A wrecking ball has hit ING Groep NV's global supermarket of financial services, whose many parts include a $600 billion global asset management business and a U.S broker-dealer network of 8,700 reps and advisers.
A wrecking ball has hit ING Groep NV's global supermarket of financial services, whose many parts include a $600 billion global asset management business and a U.S broker-dealer network of 8,700 reps and advisers.
Last Monday, regulators in Europe ordered the Dutch financial conglomerate to be broken up as the price for a taxpayer bailout of 10 billion euros ($14.9 billion).
ING, under pressure to repay the government bailout, announced that it is splitting up its banking and insurance operations. As part of that announcement, the firm said it is looking at initial public offerings and divestitures as options.
Catherine Smith, chief executiveof ING U.S. Retirement Services, in a conference call Friday afternoon with companies that sell ING products, said an internal group was preparing for at least one IPO, if not more than one.
The move to break up ING proves financial services firms are facing a new day, one analyst said.
“The fact that the best strategic response ING can come up with — the breakup of the firm — shows the extent of the carnage in the industry,” said Sean Cunniff, research director for brokerage and wealth management at The Tower Group Inc.
“Things that were unimaginable two years ago” are now happening, he noted.
Adding to the confusion is the current regulatory limbo in the United States as lawmakers determine the new ground rules for a number of financial services businesses, he said.

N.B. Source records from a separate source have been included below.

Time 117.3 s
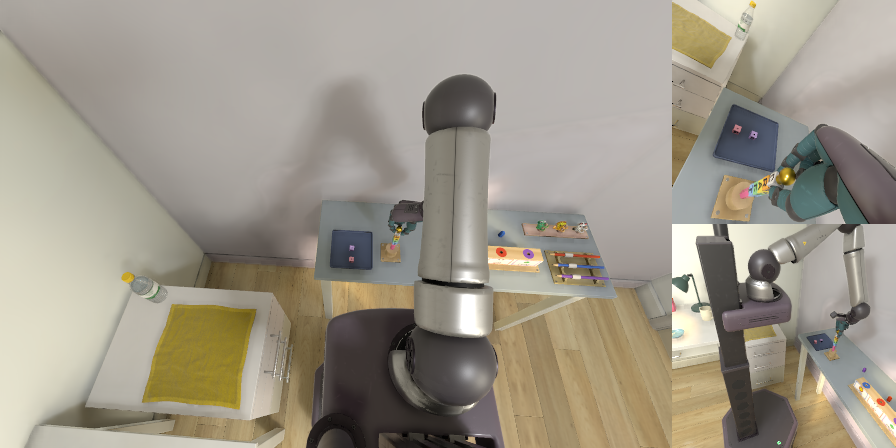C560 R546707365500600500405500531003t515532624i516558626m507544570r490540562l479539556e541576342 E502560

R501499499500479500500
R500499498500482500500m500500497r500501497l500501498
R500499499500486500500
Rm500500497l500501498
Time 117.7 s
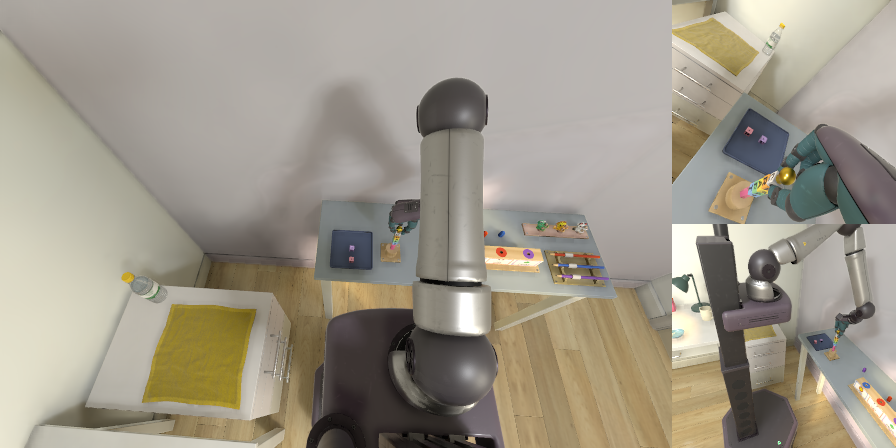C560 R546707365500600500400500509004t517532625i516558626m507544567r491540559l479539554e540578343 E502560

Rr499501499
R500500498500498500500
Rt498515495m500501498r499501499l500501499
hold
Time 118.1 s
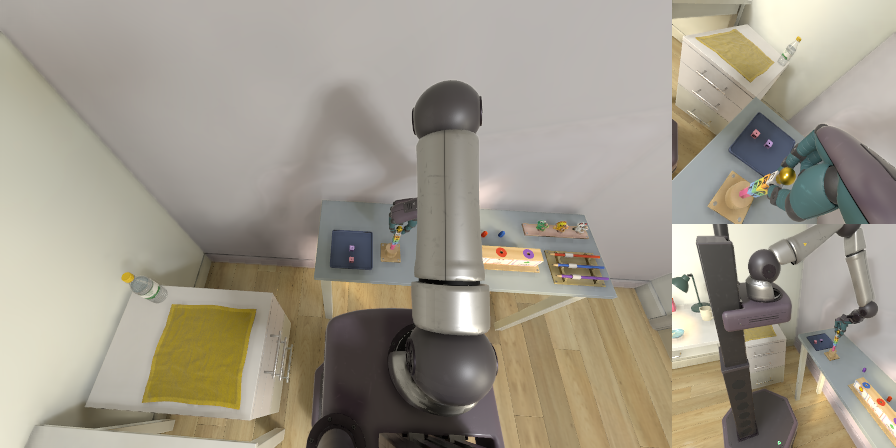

One of the units that could be the subject of an IPO is ING Investment Management, according to industry sources.
Taking the unit public would make more sense for ING than selling it outright, because the company probably won't get the price it wants for such a big business, experts said.
“You are talking about $600 billion in assets under management, and there are not too many firms that can buy it,” said one asset management banker, who asked not to be identified. “The IPO is probably the more practical outcome.”
An IPO is also preferable to splitting up the investment management business and selling it in pieces, because “that's just a lot of work,” the banker said.
The case for a spinoff is strengthened by the recent revival of the IPO market, said Alan Rambaldini, an equity analyst with Morningstar.
“Their primary concern is to get the highest price so that they can pay the Dutch government back,” Mr. Rambaldini said. “ING is a well-established company, and they could do well coming out with an IPO.”
An ING spokesman declined to comment on speculation about the investment management business.
“It's too early to come to any form of conclusion or even a suggestion of what the company is going to do,” said spikesman, said Frans Middendorf. “It's something that will be explored over the next months and years.”
The company plans to complete its restructuring by 2013.
Meanwhile, industry sources said last week that Lightyear Capital LLC is among the leading firms pursuing the broker-dealers that make up most of the ING Advisors Network Inc.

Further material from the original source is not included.